Our data SIM needed renewing but Rob had to visit Digicel 3 times and in the end asked for a refund instead.  One particular member of staff was useless, didn’t phone when he said he would and when Rob went back to the shop at the time he was asked, half an hour before lunch, they had locked the doors because the queue was so long the staff realised they wouldn’t get a lunch break if they didn’t stop more customers entering the shop.  Very poor service all round and you often need to bring a drink and meal with you as you can spend hours waiting.

The High Street

So, for now, whilst Rob is watching the Grand Prix, I am using the fast and free WiFi at the marina bar, where Patrice is endlessly friendly and organises great food evenings and a Jazz night.  Karel’s Bar is another good place to frequent, offering their dinghy dock without the necessity to buy a drink but they still do brilliant mojitos!  As it is Father’s Day I’m taking Rob out for lunch, before we clear out.  This evening we have been invited on board ‘Amelie’ for sundowners and will say farewell to a few friends.

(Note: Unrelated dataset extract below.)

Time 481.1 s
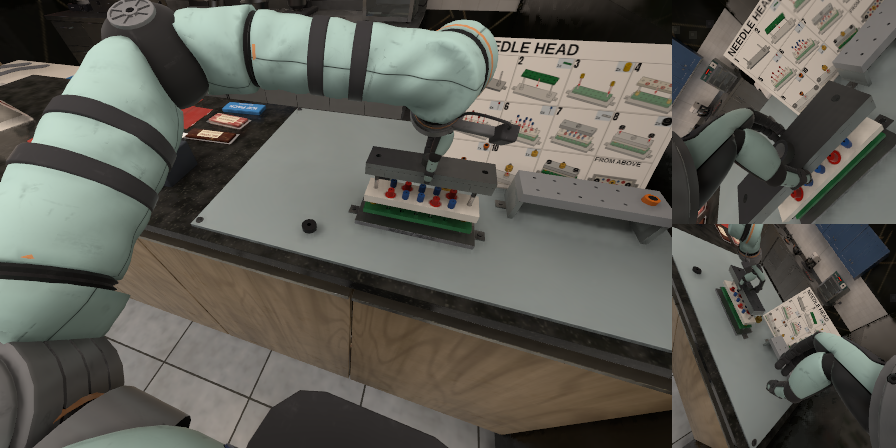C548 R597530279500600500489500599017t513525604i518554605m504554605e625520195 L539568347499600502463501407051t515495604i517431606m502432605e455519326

Now our return dates are almost fixed, we will shortly book the flights to Gatwick, via Amsterdam with KLM and BA.  Our kids have returned a few of the items we lent them in 2009 that they have finished with or can do without for 3 months and we have a bed and mattress in our garage but precious little else.  Might have to buy a couple of beanbags and a kettle but I’m sure we can manage.  It will be like indoor camping but probably best, as we want to paint the rooms in neutral colours before renting the house out in the autumn and it will be easier to decorate without any furniture to move around.

Yesterday we filled our diesel tanks to reduce condensation whilst we are gone and topped up on water just because it is a reasonable price here.  The diesel was 52p a litre.  What is expensive in Bonaire is cooking gas and we’ve been told it is far cheaper in Curaçao.

Just Flying Along - We Will Miss Sailing For 3 Months

Tomorrow, we set sail at around 0700 for Curaçao, as it is the best weather window for some time, the forecast giving high winds of Force 5-6 for the next 10 days after that!  At least it will be downwind and we can float west on just the genoa and it should only take 5 hours.  The marina has space for us now, 3 weeks ahead of time, which gives us a week to prepare Beyzy for being left for 3 hot months.  Also, our generator started spluttering and has a salt water leak, so that might need to come out of the locker in the stern and have a service and new parts.  The main engine also needs extensive servicing as the engine hours are approaching 2500.  Before we head to the more remote islands, off Panama and Honduras, we need to ensure the essential equipment is working properly and we have the opportunity to bring spares from the UK if necessary.  I can see some additional luggage allowance being bought in October!